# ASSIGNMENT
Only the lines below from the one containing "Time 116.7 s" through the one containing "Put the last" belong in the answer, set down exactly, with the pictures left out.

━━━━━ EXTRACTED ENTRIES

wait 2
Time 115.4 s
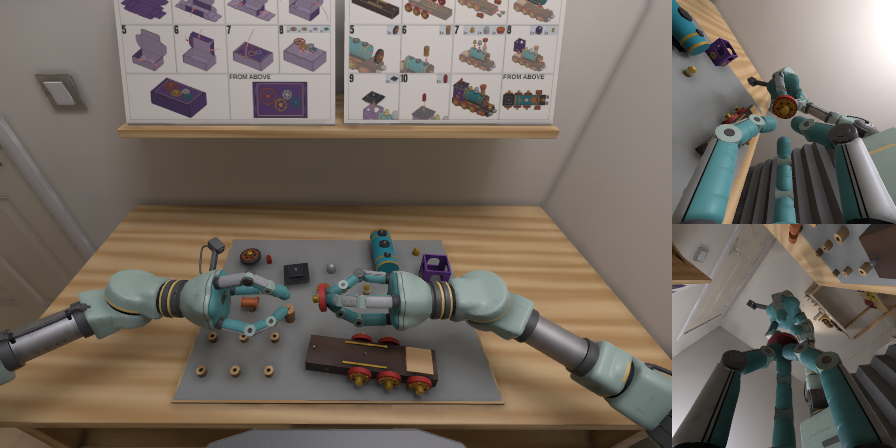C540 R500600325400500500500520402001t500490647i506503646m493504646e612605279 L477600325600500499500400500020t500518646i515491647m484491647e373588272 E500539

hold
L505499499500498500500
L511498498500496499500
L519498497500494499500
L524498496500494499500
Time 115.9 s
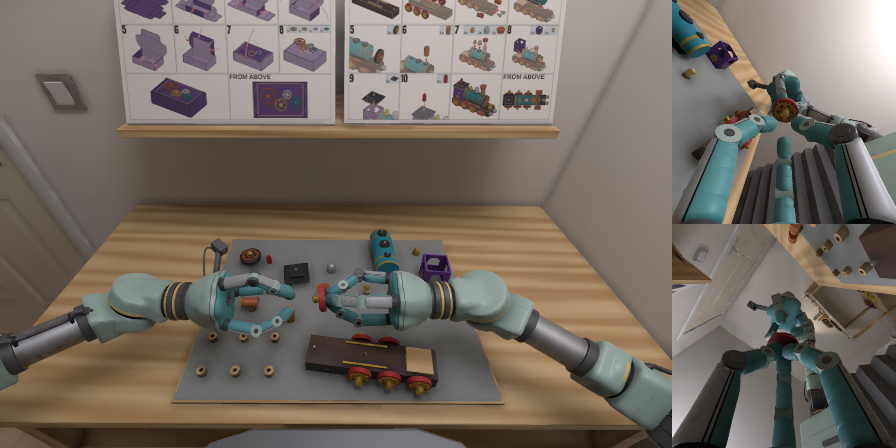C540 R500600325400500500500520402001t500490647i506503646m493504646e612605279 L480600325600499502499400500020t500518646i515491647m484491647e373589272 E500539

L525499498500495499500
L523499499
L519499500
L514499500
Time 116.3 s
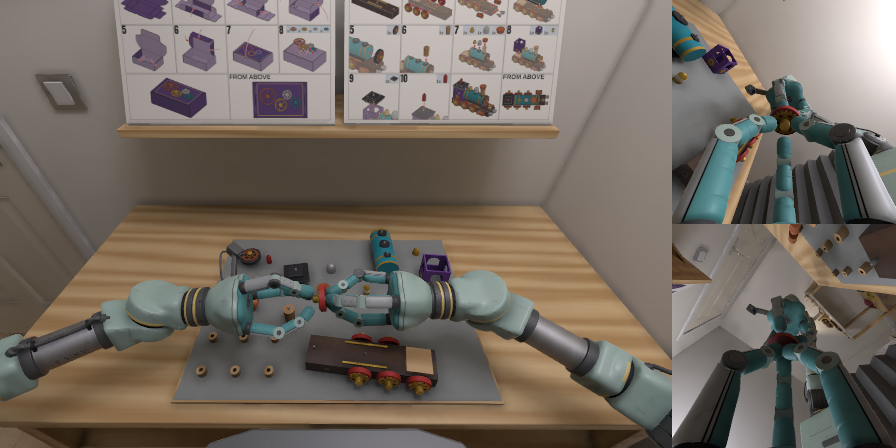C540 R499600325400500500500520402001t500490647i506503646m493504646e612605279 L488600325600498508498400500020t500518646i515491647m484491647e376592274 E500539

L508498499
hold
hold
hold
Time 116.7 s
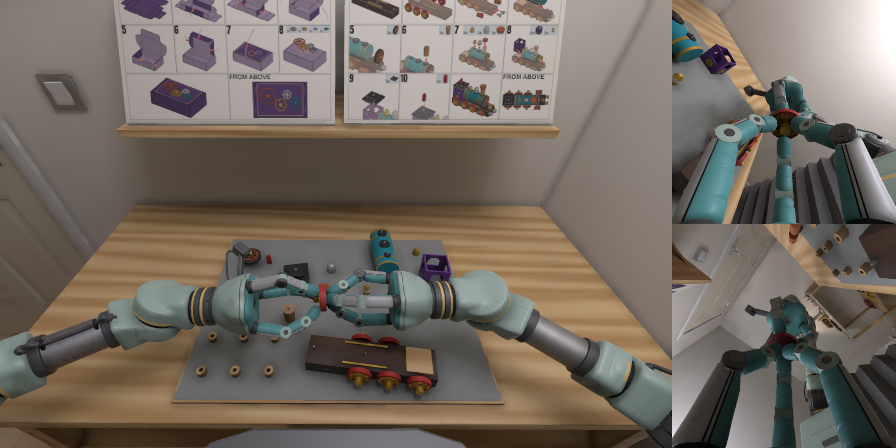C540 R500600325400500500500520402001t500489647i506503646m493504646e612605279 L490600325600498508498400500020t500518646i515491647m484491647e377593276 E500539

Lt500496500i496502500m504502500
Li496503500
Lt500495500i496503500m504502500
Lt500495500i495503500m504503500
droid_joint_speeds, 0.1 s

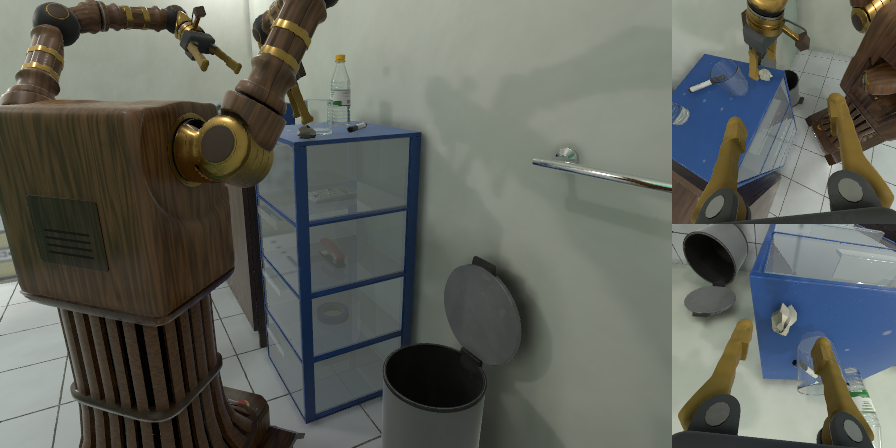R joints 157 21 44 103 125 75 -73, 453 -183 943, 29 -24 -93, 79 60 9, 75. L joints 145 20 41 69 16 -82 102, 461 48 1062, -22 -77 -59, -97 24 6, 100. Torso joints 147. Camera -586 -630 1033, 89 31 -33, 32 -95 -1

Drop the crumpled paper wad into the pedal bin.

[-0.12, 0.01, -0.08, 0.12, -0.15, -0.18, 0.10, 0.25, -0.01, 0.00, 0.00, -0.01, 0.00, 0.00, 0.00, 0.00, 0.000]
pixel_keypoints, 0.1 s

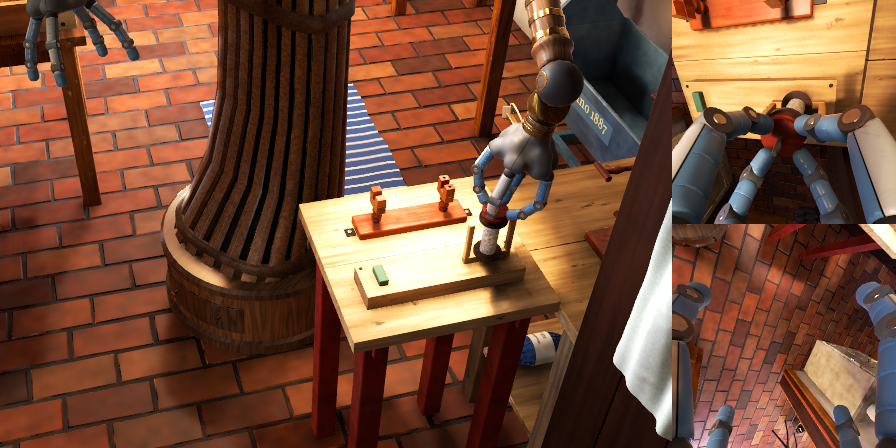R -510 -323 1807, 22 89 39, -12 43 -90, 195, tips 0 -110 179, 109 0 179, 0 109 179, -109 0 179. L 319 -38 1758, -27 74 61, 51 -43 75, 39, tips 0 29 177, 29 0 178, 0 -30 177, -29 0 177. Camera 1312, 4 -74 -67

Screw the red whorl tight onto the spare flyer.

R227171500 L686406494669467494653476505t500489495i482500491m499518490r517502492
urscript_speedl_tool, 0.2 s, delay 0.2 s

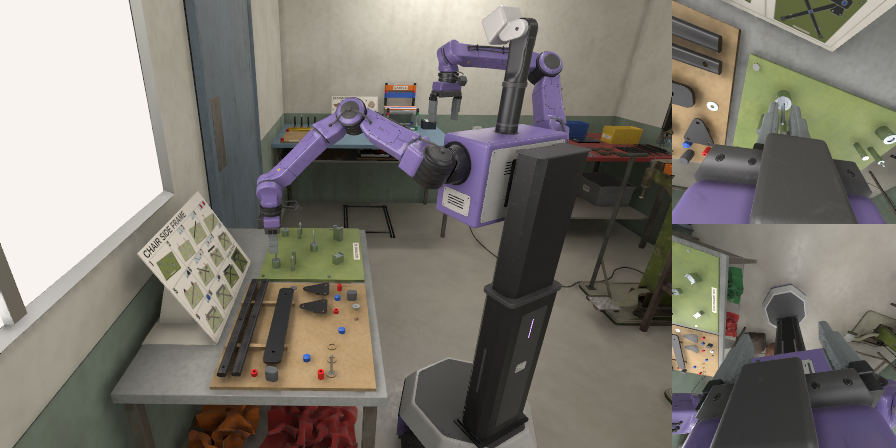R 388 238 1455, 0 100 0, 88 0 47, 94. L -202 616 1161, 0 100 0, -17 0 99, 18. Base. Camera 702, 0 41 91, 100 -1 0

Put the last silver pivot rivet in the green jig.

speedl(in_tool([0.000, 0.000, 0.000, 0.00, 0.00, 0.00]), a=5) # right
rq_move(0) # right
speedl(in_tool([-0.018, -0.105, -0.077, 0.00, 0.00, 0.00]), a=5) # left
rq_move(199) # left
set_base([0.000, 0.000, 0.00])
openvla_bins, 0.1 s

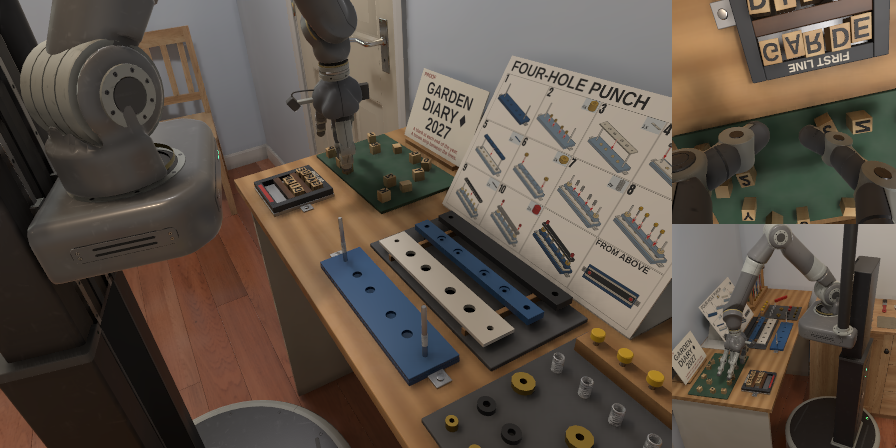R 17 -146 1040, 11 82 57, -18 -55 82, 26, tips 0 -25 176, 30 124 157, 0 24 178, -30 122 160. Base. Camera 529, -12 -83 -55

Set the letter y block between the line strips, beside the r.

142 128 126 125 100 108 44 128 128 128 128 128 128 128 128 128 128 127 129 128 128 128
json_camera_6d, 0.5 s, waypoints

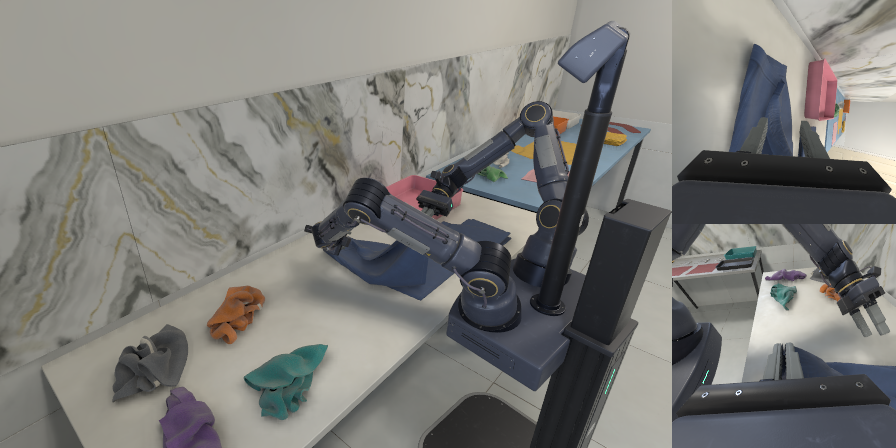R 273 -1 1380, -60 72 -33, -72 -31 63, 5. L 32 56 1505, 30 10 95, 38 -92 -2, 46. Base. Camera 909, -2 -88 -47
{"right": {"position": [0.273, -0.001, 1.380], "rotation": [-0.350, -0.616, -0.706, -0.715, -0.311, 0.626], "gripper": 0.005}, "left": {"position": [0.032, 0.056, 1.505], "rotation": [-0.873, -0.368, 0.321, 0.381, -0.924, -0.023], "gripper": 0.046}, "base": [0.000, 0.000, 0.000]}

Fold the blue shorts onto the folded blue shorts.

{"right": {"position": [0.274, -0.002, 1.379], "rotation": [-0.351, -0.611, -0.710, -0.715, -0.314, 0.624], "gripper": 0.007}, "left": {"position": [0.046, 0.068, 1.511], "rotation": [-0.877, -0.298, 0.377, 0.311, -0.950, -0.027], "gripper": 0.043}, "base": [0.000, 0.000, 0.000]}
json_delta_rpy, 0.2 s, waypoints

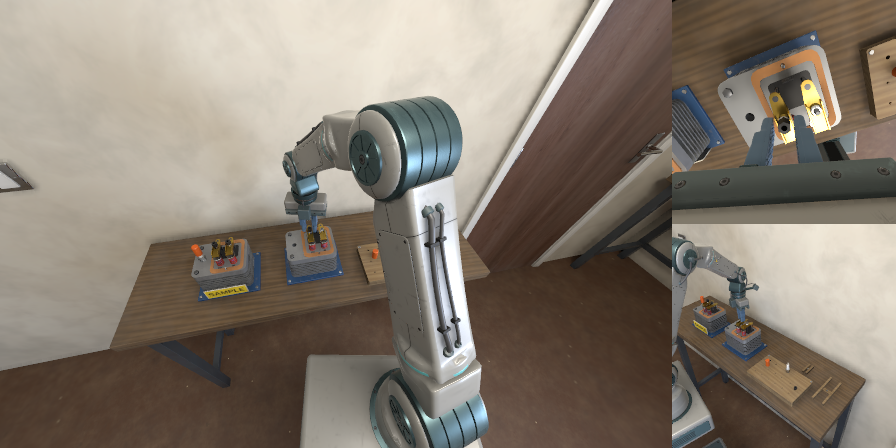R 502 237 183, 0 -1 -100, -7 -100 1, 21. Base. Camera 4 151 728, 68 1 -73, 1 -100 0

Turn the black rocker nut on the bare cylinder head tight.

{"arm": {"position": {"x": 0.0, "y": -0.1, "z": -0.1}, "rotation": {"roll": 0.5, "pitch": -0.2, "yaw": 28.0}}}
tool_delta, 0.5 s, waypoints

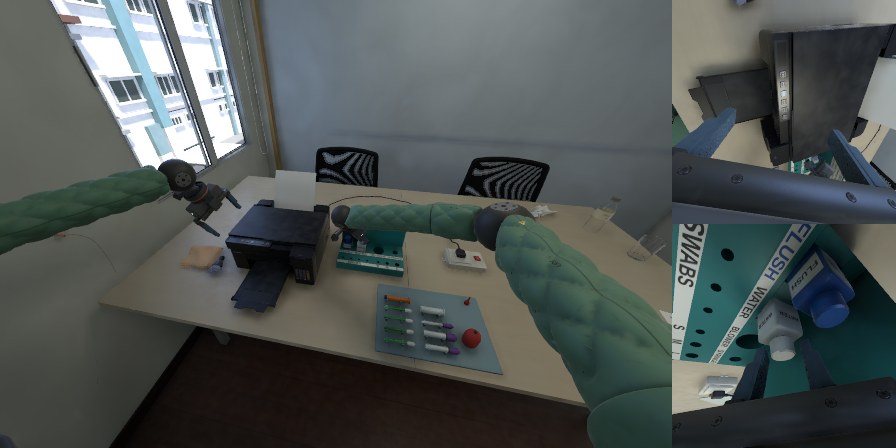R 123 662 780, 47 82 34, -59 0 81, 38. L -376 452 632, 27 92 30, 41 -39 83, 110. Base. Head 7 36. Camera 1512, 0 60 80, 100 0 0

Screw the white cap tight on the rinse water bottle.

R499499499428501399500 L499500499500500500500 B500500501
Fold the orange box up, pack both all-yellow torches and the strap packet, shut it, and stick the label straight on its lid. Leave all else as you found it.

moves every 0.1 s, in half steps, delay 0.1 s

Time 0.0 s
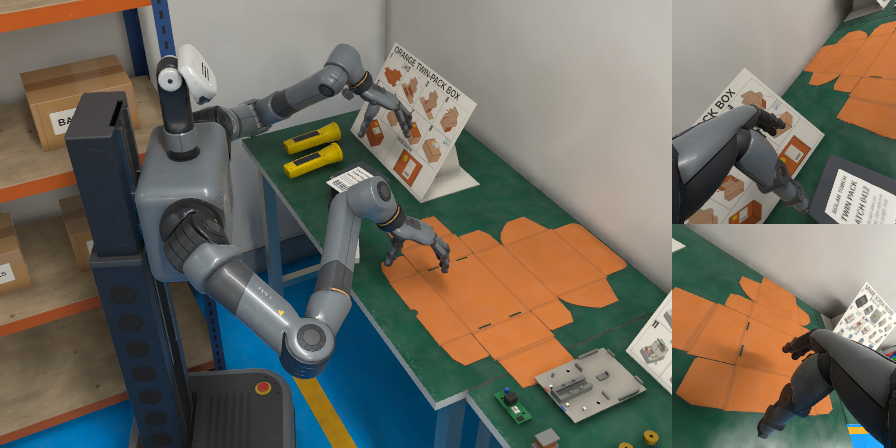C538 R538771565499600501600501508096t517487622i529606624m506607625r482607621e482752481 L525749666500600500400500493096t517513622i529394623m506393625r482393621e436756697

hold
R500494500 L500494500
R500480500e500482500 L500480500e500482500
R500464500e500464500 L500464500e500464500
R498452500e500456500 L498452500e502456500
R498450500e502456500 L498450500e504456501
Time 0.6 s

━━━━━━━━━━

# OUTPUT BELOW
Time 116.7 s
C540 R500600325400500500500520402001t500489647i506503646m493504646e612605279 L490600325600498508498400500020t500518646i515491647m484491647e377593276 E500539

Lt500496500i496502500m504502500
Li496503500
Lt500495500i496503500m504502500
Lt500495500i495503500m504503500
droid_joint_speeds, 0.1 s

R joints 157 21 44 103 125 75 -73, 453 -183 943, 29 -24 -93, 79 60 9, 75. L joints 145 20 41 69 16 -82 102, 461 48 1062, -22 -77 -59, -97 24 6, 100. Torso joints 147. Camera -586 -630 1033, 89 31 -33, 32 -95 -1

Drop the crumpled paper wad into the pedal bin.

[-0.12, 0.01, -0.08, 0.12, -0.15, -0.18, 0.10, 0.25, -0.01, 0.00, 0.00, -0.01, 0.00, 0.00, 0.00, 0.00, 0.000]
pixel_keypoints, 0.1 s

R -510 -323 1807, 22 89 39, -12 43 -90, 195, tips 0 -110 179, 109 0 179, 0 109 179, -109 0 179. L 319 -38 1758, -27 74 61, 51 -43 75, 39, tips 0 29 177, 29 0 178, 0 -30 177, -29 0 177. Camera 1312, 4 -74 -67

Screw the red whorl tight onto the spare flyer.

R227171500 L686406494669467494653476505t500489495i482500491m499518490r517502492
urscript_speedl_tool, 0.2 s, delay 0.2 s

R 388 238 1455, 0 100 0, 88 0 47, 94. L -202 616 1161, 0 100 0, -17 0 99, 18. Base. Camera 702, 0 41 91, 100 -1 0

Put the last silver pivot rivet in the green jig.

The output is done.